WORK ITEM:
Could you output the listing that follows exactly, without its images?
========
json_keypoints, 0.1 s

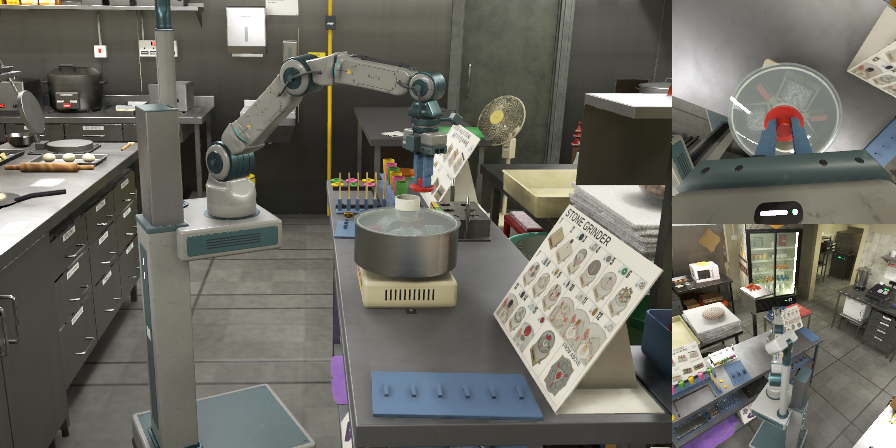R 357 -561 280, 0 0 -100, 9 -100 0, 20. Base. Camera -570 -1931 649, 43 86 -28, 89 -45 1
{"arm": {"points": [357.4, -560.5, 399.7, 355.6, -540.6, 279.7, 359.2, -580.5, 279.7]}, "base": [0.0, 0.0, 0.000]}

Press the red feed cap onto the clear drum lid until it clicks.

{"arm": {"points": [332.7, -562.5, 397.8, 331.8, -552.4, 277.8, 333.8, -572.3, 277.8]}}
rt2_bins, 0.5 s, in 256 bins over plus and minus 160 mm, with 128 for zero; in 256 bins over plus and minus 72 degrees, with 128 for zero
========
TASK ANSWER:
json_keypoints, 0.1 s

R 357 -561 280, 0 0 -100, 9 -100 0, 20. Base. Camera -570 -1931 649, 43 86 -28, 89 -45 1
{"arm": {"points": [357.4, -560.5, 399.7, 355.6, -540.6, 279.7, 359.2, -580.5, 279.7]}, "base": [0.0, 0.0, 0.000]}

Press the red feed cap onto the clear drum lid until it clicks.

{"arm": {"points": [332.7, -562.5, 397.8, 331.8, -552.4, 277.8, 333.8, -572.3, 277.8]}}
rt2_bins, 0.5 s, in 256 bins over plus and minus 160 mm, with 128 for zero; in 256 bins over plus and minus 72 degrees, with 128 for zero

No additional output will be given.